There’s an app for being green, and by an app, I mean a slew of apps. These iPhone apps range from offering general sustainability tips and games to store and product directories.
A lot of green apps focus on offering general tips for everyday actions you can take to help make a difference, which really doesn’t take advantage of the iPhone’s capabilities. Below are the top ten green apps across a range of applications, some of which could help you save money in addition to living on the greener side of the fence.
1. If you need ideas for how to be more green, try Green Genie. iTunes ($0.99) The app suggests more than 100 projects to tackle, like bringing your own grocery bags when you go shopping or reducing your company’s paper usage.
The app includes a glossary of green terms and has a library of “essential reading” on sustainability. For those who want to dive deeper, it also lists recommended websites and green organizations.
Another useful feature of the app is its plastics directory, which helps you understand what the number 5 on your yogurt container means, and why it’s may not be recyclable in your area.
Green Genie allows you to submit project ideas, and the database continues to grow as more people pitch in. This is definitely one of the most social, interactive green apps available.
2. GoodGuide iTunes (free) showcases sustainable products and features a bar code scanner to check an item’s environmental impact before buying it.
GoodGuide’s mission is to become the best information source for products’ and companies’ environmental, health and social impacts. Its database has more than 70,000 ratings in categories ranging from personal care to toys.
If a product catches your eye, you can add it to a shopping list within the app, and if you discover that your favorite deodorant doesn’t live up to your environmental standards, you can make note of that, too. GoodGuide is a TechCrunch50 alum.
3. Carbon Tracker iTunes (free) uses GPS to calculate your carbon footprint based on how much your travel. You can chart your carbon emission changes by month and set goals to decrease them.
The app factors emission for planes, train and automobiles, as well as a few other vehicles. It also allows you to switch between miles and kilometers, in case you need to emit carbon abroad.
4. Green Outlet iTunes ($2.99) tries to predict your electric bill and carbon footprint based on what appliances you use. To get started, you find the types of appliances you have (microwave? PlayStation?) and approximate how many hours per day you use each one.
The app will estimate your electric bill and carbon footprint for the month. You can also see a breakdown of how much each appliance is costing you.
If you exceed the U.S. Government’s recommended carbon limits, the app will warn you and give you the option to purchase carbon offsets.
5. Green Gas Saver iTunes (free) tracks your driving habits and warns you through gauges and sounds if you accelerate too quickly or take a turn too hard. The app saves your score from each trip to help you improve over time. It’s a good way to become a better driver overall, in addition to saving on fuel costs. It uses the accelerometer to detect sharp turns, but if may also GPS to constantly calculate how fast you are going, which could make it a battery hog.
6. Find Green iTunes (free) points you to nearby sustainable businesses. There are a few apps that focus on local food, but Find Green can also point you to other categories, like wellness, office and landscaping. It also lets you select distance by type of transportation, so you can choose whether to bring groceries home by foot, bike or car. You can also submit green businesses you know of to the database.

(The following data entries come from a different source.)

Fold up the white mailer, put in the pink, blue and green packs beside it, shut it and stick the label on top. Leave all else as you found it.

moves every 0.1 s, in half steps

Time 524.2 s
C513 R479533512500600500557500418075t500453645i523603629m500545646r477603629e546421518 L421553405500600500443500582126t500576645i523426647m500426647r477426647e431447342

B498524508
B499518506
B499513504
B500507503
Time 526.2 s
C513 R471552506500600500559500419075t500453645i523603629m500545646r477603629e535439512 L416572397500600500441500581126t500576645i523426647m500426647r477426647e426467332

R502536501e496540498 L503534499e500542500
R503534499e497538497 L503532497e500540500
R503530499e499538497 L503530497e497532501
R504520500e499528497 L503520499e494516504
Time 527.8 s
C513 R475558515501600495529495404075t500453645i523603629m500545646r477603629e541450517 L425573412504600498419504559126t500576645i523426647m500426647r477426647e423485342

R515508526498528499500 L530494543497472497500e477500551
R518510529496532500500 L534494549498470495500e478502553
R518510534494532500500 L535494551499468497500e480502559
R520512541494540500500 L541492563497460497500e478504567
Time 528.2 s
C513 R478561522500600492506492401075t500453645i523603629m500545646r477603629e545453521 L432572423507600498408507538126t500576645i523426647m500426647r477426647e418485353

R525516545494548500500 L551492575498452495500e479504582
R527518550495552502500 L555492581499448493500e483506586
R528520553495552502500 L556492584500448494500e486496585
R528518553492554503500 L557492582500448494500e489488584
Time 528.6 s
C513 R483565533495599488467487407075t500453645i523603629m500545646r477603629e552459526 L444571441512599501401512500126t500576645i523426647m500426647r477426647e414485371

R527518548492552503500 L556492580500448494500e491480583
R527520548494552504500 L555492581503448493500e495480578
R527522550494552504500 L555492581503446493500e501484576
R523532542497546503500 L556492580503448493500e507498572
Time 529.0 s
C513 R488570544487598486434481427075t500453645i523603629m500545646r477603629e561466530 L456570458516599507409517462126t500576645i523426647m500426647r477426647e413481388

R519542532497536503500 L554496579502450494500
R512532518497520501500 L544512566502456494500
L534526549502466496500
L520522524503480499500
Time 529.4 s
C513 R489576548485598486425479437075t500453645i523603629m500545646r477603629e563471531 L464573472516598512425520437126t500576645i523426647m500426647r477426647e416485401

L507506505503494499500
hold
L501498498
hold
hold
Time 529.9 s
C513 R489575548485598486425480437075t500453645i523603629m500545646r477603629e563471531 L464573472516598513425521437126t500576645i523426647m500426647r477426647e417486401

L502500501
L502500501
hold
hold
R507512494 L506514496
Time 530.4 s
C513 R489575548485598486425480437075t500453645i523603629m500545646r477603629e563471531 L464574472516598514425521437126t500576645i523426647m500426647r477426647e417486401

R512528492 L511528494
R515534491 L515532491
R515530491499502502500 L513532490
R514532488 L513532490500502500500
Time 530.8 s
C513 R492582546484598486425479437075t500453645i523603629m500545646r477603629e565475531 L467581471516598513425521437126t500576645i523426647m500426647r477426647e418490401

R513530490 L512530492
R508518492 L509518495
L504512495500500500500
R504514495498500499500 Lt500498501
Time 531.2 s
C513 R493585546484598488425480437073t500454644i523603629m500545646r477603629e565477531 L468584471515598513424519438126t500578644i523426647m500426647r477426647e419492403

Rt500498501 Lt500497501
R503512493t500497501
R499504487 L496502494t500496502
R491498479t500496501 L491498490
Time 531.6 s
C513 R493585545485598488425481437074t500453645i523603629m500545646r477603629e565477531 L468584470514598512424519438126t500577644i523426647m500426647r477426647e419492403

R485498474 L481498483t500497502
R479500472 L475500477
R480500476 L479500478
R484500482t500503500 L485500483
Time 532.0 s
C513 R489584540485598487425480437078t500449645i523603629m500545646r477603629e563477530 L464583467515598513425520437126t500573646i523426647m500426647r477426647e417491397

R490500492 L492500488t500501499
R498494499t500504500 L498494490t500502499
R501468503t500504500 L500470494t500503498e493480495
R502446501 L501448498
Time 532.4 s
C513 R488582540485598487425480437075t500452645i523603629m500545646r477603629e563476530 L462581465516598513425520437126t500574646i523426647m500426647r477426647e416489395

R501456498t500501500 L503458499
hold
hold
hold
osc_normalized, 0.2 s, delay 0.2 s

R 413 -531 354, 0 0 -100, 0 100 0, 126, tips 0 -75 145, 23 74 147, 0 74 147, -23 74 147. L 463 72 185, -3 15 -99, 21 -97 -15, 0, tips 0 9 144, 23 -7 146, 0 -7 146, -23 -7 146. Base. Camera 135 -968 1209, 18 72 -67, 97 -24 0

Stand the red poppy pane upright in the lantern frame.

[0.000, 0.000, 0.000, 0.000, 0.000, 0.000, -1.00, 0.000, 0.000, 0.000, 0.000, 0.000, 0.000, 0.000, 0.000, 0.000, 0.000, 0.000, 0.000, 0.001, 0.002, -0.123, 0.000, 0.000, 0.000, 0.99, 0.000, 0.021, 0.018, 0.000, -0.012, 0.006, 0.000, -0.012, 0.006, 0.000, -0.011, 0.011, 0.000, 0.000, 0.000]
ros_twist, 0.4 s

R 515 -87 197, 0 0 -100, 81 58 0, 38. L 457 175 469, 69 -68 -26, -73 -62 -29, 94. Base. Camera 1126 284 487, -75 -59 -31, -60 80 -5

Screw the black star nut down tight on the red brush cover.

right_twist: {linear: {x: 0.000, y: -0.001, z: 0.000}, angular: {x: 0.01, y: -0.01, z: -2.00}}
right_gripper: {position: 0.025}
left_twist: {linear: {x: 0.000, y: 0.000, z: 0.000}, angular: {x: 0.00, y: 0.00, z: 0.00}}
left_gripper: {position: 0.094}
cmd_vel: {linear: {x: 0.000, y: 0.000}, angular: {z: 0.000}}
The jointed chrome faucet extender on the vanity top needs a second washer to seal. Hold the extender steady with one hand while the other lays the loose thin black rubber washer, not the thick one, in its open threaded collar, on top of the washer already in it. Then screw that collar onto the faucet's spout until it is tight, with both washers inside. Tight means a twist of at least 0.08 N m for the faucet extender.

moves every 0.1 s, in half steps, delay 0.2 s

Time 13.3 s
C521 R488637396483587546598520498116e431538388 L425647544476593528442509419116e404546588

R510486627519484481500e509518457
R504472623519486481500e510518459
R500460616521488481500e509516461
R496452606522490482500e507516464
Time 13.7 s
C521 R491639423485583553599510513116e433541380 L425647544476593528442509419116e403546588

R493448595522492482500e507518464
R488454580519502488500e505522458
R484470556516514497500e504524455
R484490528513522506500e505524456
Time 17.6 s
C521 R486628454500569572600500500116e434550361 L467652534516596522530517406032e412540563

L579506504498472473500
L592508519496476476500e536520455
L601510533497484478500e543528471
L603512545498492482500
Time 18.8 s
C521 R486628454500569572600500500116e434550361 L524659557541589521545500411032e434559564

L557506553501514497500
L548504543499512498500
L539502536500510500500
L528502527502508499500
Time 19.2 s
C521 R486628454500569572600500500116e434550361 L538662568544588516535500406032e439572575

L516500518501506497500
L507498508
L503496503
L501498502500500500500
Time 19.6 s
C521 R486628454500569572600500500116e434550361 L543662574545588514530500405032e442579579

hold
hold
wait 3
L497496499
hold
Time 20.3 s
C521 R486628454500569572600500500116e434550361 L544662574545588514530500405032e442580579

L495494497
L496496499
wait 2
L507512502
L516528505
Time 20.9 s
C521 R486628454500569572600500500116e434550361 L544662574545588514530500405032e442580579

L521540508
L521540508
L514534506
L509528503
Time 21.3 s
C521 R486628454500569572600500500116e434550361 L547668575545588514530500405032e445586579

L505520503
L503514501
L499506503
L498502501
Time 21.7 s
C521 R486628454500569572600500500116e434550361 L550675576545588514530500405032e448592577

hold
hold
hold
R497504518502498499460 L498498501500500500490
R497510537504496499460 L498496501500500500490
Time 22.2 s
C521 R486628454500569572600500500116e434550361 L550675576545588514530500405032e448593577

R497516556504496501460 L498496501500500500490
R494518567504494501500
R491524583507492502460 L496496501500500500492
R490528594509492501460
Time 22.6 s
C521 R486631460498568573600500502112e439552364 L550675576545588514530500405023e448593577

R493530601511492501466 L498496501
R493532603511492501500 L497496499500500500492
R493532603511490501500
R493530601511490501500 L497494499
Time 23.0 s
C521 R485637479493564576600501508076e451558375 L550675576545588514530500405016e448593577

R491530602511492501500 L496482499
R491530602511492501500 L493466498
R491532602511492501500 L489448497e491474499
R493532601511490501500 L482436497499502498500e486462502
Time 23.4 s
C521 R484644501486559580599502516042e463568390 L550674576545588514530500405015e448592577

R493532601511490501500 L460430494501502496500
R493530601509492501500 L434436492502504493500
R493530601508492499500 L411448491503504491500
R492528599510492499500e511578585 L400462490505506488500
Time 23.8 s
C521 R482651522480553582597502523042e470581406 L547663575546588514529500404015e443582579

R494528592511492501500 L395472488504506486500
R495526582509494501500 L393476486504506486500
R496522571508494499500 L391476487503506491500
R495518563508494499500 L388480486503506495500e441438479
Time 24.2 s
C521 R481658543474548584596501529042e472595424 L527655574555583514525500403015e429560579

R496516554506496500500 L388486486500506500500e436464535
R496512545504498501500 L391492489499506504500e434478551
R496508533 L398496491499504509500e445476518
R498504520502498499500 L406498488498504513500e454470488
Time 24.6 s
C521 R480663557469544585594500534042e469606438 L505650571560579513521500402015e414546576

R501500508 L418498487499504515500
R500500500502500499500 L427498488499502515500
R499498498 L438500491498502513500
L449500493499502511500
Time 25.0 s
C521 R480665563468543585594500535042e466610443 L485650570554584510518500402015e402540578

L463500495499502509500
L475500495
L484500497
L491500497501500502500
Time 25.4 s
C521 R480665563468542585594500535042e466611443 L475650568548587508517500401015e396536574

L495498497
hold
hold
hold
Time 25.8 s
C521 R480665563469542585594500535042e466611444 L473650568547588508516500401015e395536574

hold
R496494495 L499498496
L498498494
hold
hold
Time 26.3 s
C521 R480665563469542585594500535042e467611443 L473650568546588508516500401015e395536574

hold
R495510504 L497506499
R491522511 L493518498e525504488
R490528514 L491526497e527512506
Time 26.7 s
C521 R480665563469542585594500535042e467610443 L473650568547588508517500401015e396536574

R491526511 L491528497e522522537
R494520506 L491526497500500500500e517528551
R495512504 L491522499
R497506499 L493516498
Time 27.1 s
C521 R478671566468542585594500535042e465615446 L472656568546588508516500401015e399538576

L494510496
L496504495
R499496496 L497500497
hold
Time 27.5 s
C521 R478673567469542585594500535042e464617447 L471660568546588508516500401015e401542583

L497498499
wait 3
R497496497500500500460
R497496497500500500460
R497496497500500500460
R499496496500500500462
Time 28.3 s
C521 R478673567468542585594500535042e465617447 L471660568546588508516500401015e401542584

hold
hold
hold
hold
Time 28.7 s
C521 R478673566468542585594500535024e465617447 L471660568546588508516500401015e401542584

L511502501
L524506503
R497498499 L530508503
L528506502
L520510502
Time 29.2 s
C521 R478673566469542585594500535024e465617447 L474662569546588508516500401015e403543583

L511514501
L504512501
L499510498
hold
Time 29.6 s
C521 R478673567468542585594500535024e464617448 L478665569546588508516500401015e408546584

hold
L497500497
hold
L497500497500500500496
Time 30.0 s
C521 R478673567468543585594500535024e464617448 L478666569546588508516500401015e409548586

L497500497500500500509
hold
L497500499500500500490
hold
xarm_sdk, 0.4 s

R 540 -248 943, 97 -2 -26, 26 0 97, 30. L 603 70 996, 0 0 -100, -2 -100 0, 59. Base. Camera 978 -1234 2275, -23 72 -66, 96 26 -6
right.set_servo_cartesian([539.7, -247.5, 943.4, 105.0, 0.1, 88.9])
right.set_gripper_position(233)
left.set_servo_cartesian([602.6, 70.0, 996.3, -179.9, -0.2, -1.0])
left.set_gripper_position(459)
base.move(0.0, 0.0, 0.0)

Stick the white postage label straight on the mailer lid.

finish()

7. Get Green iTunes ($0.99) offers relevant green tips by tailoring them to the season. Getting advice on keeping your house draft-free is less relevant in summer, as are gardening tips in winter. Most of the “green tips” apps available offer randomized advice that are often pointless or laughable in the wrong weather. Get Green is the best of the bunch for being smart about the context and timing of the tips it offers.
8. Green Me is designed for list-maker types. It iTunes ($1.99) displays a calendar and asks you to list five “green” things you’ve done each day. The built-in calendar is then marked with a shade of green correlated to how many things you did to be sustainable. The more accomplishments you list, the darker the green for that date. It’s a handy way of tracking how diligent you’ve been over time with a little game mechanics thrown in.
9. Green Charging iTunes ($0.99) makes your phone vibrate and sound an alarm when it’s fully charged to save energy. It also displays how much talk time you have at your current battery level. This app is handy because phones and other devices can use up a significant amount of energy even when they’re no longer charging. Unplugging electronics when you’re not using them is a good green habit to develop, and this app can help you get into it.
If you ever goofed off in math class by playing Drug Wars on your graphing calculator, you might enjoy Green Wars iTunes ($1.99, or free for the lite version). It’s a green twist on the classic buy low/sell high game.
In the original game, you deal drugs, but in Green Wars your inventory is packed with things like reusable shopping bags and hybrid cars. I know, it’s not as fun, but if you can forgive that it can be an engaging game.
Your goal is to buy cheap green products, travel to a different area in the game, and try to sell them at a profit. Loans are available to buy more items, and once you start earning, you can deposit your bounty to start earning interest.
It won’t make you more green directly, but it might help you keep those green thoughts front and center.
Many other green apps exist that encourage sustainability, but some things still have to be done manually. Separating and taking out the recycling or turning the compost? No, there’s still no app for that.